Next week, Treasure Island city commissioners may discuss a petition submitted by 143 residents. It requests the city find out how much it would cost to replace Treasure Island's police department with contract law enforcement provided by the Pinellas Sheriff's Office.
"All we want to do is get the numbers," petitioner Mitchell Shenkman said. "If we're not informed, we can't find out if we're going to save money."
The issue is especially sensitive in Treasure Island, as commissioner Tim Ramsberger discovered.
"I had brought it up last year and nobody else was in favor of it," Ramsberger recalled. "It's hard for the city of Treasure Island to continue to be a full-service government in these economic times when we're looking at the taxpayers to foot the bill."

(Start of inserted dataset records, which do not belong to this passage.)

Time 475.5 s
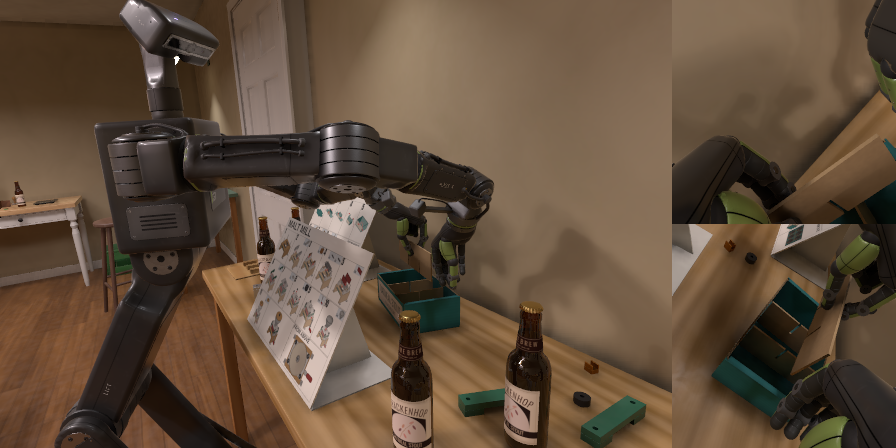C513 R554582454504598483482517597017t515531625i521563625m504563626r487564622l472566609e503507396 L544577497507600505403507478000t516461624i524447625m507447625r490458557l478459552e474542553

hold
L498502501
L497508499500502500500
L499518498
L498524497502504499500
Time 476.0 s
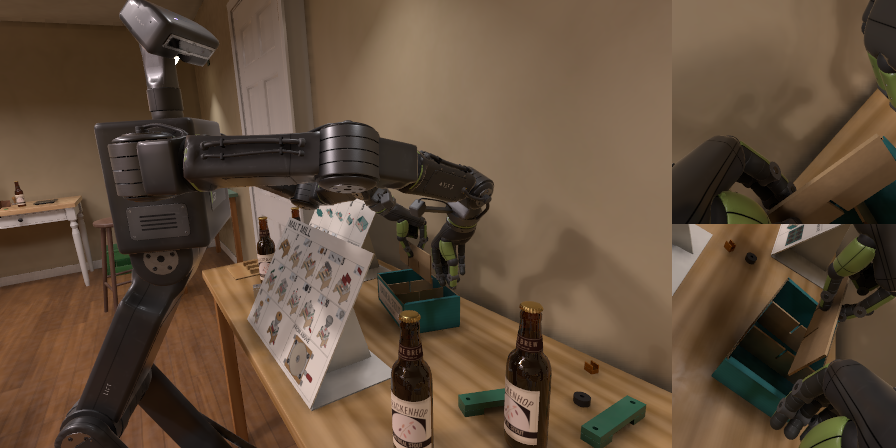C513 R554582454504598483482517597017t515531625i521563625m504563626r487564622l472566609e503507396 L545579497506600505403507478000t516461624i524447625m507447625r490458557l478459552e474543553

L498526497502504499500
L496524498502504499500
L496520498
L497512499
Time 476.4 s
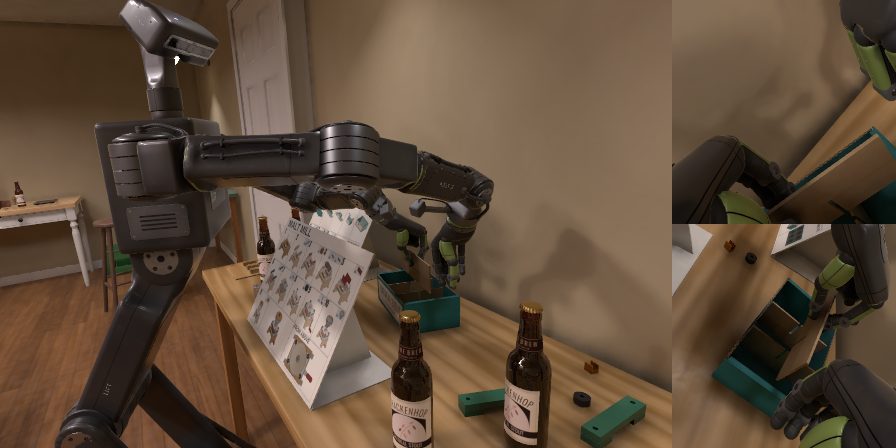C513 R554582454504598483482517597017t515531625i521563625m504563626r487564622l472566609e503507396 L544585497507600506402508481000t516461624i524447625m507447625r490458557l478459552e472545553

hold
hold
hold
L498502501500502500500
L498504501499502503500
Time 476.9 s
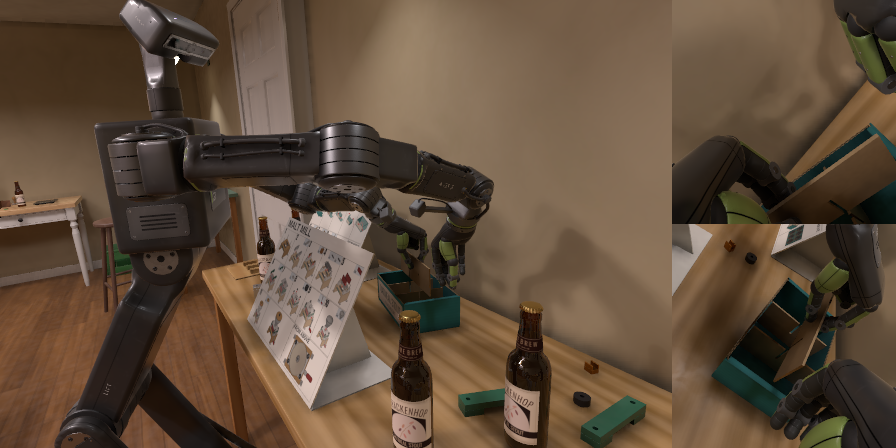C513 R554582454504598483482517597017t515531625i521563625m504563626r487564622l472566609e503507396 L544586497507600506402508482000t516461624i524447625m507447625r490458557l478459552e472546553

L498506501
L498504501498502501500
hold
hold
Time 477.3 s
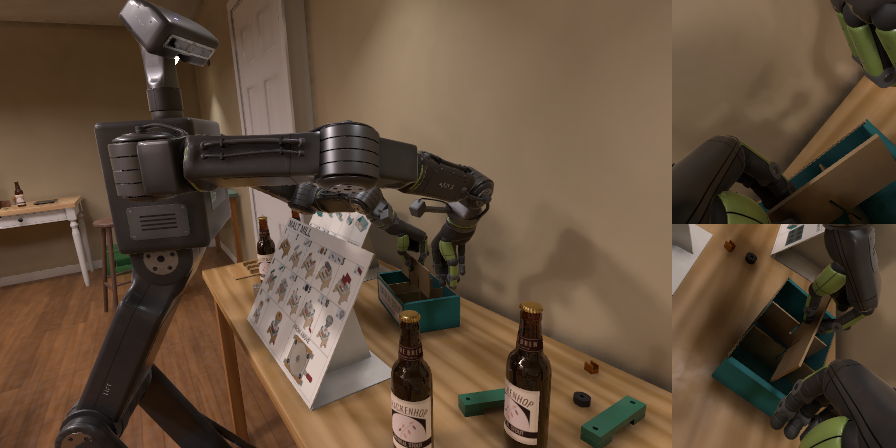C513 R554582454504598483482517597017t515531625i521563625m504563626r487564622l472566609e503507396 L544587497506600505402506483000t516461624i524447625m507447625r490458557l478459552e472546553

Other elected leaders probably remember the last time this issue came up. In a 2005 referendum, 82 percent of the voters changed the city charter, requiring future referendums before either the police or fire departments can be abolished.
Later that same year, former Pinellas Sheriff Jim Coats presented a proposal that would save Treasure Island $13 to $15 million over a ten-year period.
Town leaders rejected that proposal in 2005. However, last year, the town did contract with the Sheriff's Office for dispatch services.
The island community faces a number of economic challenges. Taxable property values, and therefore revenues, may be eroded by the flood insurance crisis, after being hit hard by the Great Recession.
With maintenance costs piling up, City Hall is already studying the possibility of charging a toll for the bridge that connects the island to the mainland.
"My biggest concern is that we raised our taxes last year," Ramsberger said. "I don't want to raise taxes again."
And then there are the reports from the south: St. Pete Beach replaced its police department with a sheriff's contract, saving roughly $1 million a year. The mayor of that town is a vocal promoter of consolidation of public services.
Shenkman agrees the petition offers Treasure Island commissioners political cover.
"Well, they won't act on their own," Shenkman said. "Unless they hear from the community, they're not going to get these numbers."